Scott MacKenzie
- Born: 21 July 1980 (age 45)
- Sport country: Scotland
- Professional: 2000/2001, 2003–2009, 2011/2012
- Highest ranking: 59 (2006/2007)
- Best ranking finish: Last 16 (x1)

= Scott MacKenzie (snooker player) =

Scottish snooker player

Scott MacKenzie (born 21 July 1980) is a Scottish former professional snooker player who lives in Renfrewshire.

==Career==
MacKenzie's first appearance at a ranking event came at the 2004 Daily Record Players Championship. He beat James Wattana in the final qualifying round before losing 5–1 to Marco Fu in the first round proper. He reached the last 16 of a ranking event for the first time in his career at the 2006 China Open. He won four qualifying matches to secure a place in the tournament, culminating in a 5–2 defeat of Ian McCulloch. In Beijing, he saw off wildcard Li Hang 5–2 then stunned Matthew Stevens 5–4 before losing 5–0 to eventual champion Mark Williams.

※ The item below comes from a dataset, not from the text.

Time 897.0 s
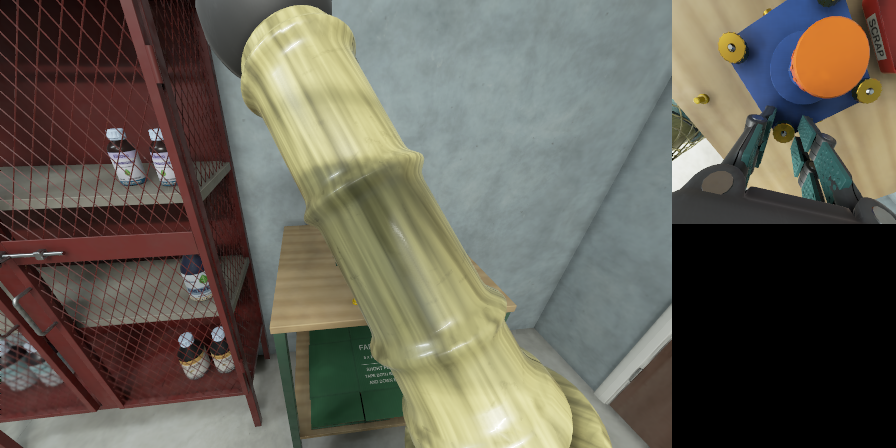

MacKenzie enjoyed a superb run in the 2006 UK Championship with wins over Dene O'Kane and Tom Ford in the qualifiers which set up a last 48 meeting with Michael Holt whom he defeated 9–0. He then played reigning world champion Graeme Dott in his first appearance in a televised match. MacKenzie's journey ended there as Dott ran out a 9–2 winner. The remainder of the season was a disappointment, however, as he was unable to repeat that run and fell three places in the rankings to world number 63.

MacKenzie revealed that he had previously almost quit snooker and even ditched his cue. "After one particularly bad performance I threw my cue away. But my dad convinced me to keep trying. I borrowed a cue from Martin Dziewialtowski and that has really changed things for me."

At the 2009 World Championship MacKenzie announced that if he did not qualify for the event he would hang up his cue and retire from the game for good:
"I'll try not to think about it and I'll approach it the way I would any normal tournament. [...] But I imagine if I'm sitting in the chair one frame away from getting beat and knowing it is my last ever tournament, there will be a few things swirling around my head." Mackenzie lost in the first qualifying round, 10–9 to Wayne Cooper.

His best run of form in the 2011–12 season came in qualifying for the first ranking event, the Australian Goldfields Open. He beat Stuart Carrington, Andy Hicks and Tony Drago, before losing to former world champion Ken Doherty 5–2 in the final qualifying round. MacKenzie played in 10 of the 12 minor-ranking Players Tour Championship events throughout the season reaching, but not progressing past, the last 32 on three occasions. Following his participation in the final PTC event in December, MacKenzie did not enter another tournament. He finished the season outside of the top 64 who retain their places and did not have a spot on the main tour for the 2012–13 season. MacKenzie has not played in a professional tournament since.